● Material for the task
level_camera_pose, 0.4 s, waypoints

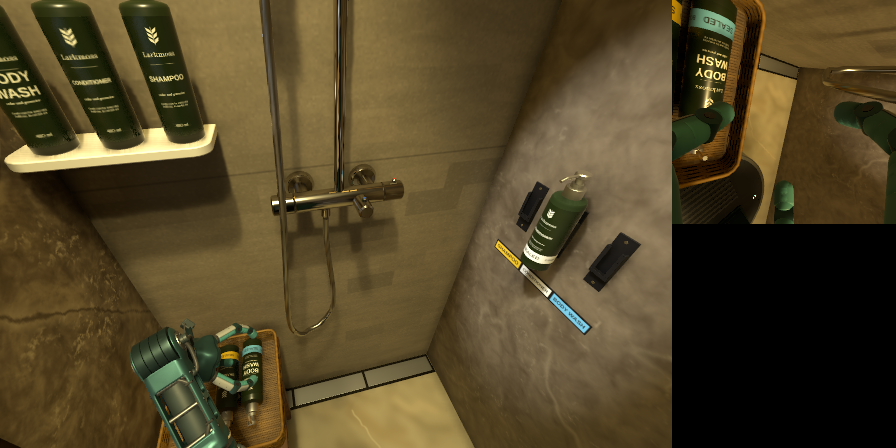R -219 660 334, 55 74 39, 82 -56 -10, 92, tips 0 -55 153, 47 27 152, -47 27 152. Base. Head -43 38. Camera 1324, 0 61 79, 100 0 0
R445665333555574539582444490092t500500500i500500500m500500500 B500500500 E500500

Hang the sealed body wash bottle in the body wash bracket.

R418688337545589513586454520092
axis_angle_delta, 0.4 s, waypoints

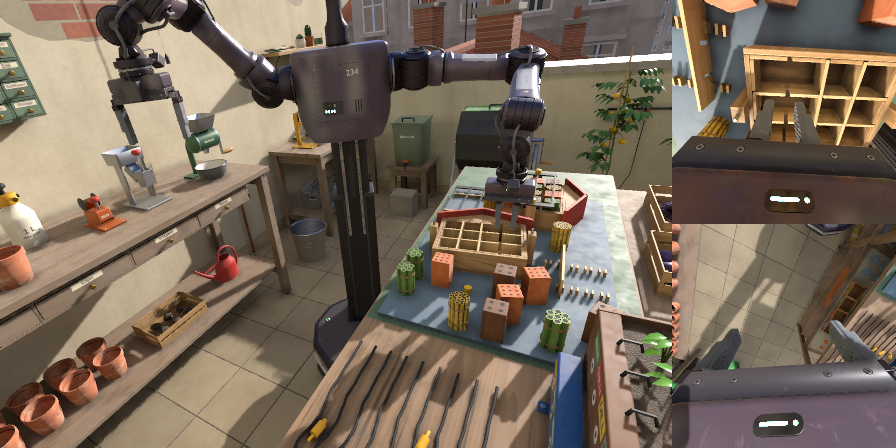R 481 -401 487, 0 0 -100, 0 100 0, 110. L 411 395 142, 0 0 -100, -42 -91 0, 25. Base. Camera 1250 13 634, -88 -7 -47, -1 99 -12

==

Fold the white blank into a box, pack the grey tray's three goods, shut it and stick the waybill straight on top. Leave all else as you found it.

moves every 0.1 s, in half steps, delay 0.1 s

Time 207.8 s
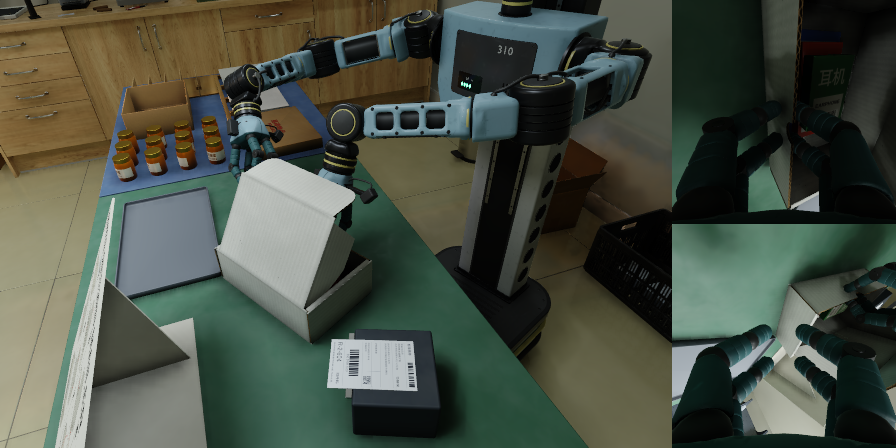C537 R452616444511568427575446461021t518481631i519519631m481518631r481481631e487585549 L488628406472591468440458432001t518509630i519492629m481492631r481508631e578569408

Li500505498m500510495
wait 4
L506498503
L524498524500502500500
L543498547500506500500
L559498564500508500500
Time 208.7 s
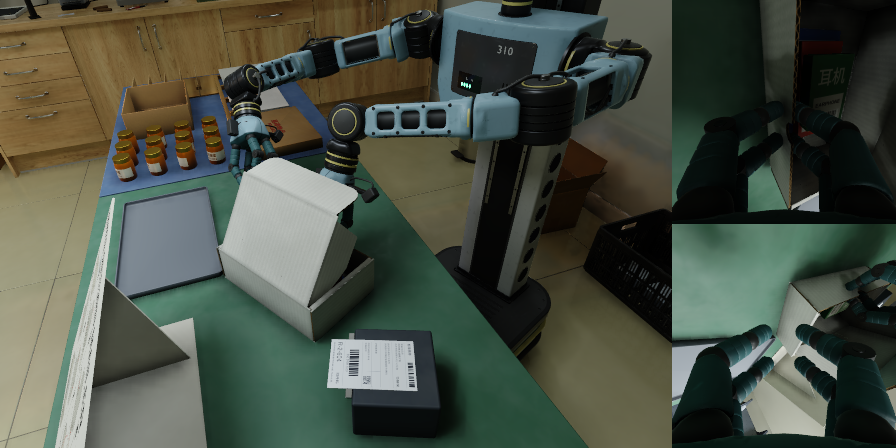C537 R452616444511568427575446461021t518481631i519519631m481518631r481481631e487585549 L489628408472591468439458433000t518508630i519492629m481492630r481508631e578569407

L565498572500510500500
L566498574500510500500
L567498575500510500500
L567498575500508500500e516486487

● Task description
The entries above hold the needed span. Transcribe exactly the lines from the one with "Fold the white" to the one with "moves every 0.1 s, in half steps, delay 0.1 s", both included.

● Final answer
Fold the white blank into a box, pack the grey tray's three goods, shut it and stick the waybill straight on top. Leave all else as you found it.

moves every 0.1 s, in half steps, delay 0.1 s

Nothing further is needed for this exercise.